Studies have been small, and the connection between ALS and sports still remains to be proven. But evidence suggests a need for increased awareness, prevention, and periodic monitoring among professional and nonprofessional athletes.


1. Roos E, Mariosa D, Ingre C, et al. Depression in amyotrophic lateral sclerosis. Neurology. 2016;86:2271-2277. doi: 10.1212/WNL.0000000000002671.

2. Fang F, Valdimarsdóttir U, Fürst CJ, et al. Suicide among patients with amyotrophic lateral sclerosis. Brain. 2008;131(Pt 10):2729-2733. doi: 10.1093/brain/awn161.

3. Madsen LS, Jeppesen J, Handberg C, et al. “Understanding my ALS”. Experiences and reflections of persons with amyotrophic lateral sclerosis and relatives on participation in peer group rehabilitation. Disabil Rehabil. 2018 Jan 26:1-9. doi: 10.1080/09638288.2018.1429499.

4. Peters OM, Ghasemi M, Brown RH Jr. Emerging mechanisms of molecular pathology in ALS. J Clin Invest. 2015;125:1767-1779.

5. Therrien M, Dion PA, Rouleau GA. ALS: recent developments from genetics studies. Curr Neurol Neurosci Rep. 2016;16:59.

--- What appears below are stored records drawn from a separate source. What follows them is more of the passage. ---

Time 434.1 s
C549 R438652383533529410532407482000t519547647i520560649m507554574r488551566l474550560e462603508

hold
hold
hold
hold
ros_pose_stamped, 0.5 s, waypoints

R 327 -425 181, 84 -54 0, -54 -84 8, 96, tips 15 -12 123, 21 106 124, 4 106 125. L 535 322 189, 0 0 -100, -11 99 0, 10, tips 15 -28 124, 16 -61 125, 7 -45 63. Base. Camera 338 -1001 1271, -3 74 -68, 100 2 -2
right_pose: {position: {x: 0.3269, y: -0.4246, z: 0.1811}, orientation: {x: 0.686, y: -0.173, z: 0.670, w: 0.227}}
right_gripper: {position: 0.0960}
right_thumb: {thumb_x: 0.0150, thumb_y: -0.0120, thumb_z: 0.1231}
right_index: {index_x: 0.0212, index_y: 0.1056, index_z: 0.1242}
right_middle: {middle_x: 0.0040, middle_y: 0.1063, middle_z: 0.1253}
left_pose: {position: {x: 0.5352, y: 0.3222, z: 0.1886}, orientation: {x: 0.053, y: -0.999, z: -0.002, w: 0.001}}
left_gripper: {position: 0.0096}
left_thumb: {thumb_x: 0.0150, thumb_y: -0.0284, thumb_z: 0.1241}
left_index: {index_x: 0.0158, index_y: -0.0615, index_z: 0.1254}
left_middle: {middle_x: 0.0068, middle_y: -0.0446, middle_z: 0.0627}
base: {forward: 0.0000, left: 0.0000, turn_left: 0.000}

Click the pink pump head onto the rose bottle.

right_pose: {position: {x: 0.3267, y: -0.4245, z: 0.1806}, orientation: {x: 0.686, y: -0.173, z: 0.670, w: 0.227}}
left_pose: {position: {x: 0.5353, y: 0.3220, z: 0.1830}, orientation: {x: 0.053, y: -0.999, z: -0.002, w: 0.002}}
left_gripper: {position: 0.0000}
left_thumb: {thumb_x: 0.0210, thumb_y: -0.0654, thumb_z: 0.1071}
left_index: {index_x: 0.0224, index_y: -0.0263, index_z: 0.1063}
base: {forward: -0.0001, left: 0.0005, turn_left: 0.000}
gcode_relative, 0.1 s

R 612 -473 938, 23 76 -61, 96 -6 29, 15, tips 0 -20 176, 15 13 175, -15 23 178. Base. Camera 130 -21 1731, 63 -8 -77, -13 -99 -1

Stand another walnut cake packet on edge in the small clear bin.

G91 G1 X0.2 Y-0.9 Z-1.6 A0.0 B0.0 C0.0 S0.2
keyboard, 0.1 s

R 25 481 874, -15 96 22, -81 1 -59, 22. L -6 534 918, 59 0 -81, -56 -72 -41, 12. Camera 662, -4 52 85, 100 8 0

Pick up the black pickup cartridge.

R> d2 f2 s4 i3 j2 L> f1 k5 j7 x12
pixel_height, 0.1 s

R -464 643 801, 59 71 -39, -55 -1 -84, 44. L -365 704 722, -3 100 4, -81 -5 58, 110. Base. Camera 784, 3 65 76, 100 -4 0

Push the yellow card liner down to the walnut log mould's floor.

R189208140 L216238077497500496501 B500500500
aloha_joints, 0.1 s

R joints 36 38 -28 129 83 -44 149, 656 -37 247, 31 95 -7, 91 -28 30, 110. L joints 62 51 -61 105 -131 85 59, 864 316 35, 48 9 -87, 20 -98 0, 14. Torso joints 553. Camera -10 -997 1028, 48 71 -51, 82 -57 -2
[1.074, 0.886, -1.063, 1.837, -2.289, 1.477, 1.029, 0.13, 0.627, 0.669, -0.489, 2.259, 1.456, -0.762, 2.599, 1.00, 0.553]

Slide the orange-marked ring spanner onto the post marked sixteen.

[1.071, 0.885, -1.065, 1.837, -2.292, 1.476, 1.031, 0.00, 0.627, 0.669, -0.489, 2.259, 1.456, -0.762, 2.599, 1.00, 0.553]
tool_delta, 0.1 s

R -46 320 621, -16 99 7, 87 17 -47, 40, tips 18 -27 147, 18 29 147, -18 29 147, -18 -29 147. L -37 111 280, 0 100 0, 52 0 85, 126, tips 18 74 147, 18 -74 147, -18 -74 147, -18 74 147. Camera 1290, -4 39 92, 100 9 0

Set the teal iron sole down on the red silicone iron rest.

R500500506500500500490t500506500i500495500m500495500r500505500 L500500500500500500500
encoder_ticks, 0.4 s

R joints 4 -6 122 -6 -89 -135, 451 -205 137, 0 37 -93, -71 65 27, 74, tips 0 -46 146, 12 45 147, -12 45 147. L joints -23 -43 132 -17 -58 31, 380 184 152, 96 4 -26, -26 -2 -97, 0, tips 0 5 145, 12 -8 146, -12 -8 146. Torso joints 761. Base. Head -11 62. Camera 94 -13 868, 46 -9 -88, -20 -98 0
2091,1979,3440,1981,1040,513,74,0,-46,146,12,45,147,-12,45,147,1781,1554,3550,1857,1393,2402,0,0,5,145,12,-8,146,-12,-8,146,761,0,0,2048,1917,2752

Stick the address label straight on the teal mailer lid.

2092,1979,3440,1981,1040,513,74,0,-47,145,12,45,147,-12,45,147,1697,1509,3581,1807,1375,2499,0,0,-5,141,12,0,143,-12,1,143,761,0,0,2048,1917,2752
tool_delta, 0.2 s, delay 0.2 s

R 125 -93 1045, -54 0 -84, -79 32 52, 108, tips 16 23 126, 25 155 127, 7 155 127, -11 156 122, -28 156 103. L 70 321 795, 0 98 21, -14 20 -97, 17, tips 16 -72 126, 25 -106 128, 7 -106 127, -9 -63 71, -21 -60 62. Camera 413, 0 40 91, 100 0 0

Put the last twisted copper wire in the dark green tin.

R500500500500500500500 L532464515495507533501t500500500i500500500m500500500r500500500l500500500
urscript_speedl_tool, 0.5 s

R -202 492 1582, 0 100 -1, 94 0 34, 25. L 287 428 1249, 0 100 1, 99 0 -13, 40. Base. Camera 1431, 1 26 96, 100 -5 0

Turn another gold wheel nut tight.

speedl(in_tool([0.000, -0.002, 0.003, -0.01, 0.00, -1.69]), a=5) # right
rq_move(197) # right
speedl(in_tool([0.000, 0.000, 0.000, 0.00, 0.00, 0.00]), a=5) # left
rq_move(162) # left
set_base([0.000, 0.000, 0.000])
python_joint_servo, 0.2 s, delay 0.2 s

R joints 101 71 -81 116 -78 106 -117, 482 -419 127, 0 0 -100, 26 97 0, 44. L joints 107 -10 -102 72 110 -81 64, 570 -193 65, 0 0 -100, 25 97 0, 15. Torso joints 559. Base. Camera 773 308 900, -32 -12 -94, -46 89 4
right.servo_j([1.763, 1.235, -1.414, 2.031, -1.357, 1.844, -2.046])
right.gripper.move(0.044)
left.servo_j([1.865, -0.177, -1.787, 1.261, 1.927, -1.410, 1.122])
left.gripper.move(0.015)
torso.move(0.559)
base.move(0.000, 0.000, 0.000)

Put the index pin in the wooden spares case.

6. Chiò A, Benzi G, Dossena M, et al. Severely increased risk of amyotrophic lateral sclerosis among Italian professional football players. Brain. 2005;128(Pt 3):472-476.

7. Lehman EJ, Hein MJ, Baron SL, Gersic CM. Neurodegenerative causes of death among retired National Football League players. Neurology. 2012;79:1970-1974.

8. Blecher R, Elliott MA, Yilmaz E, et al. Contact sports as a risk factor for amyotrophic lateral sclerosis: a systematic review. Global Spine J. 2019;9:104-118. doi: 10.1177/2192568218813916.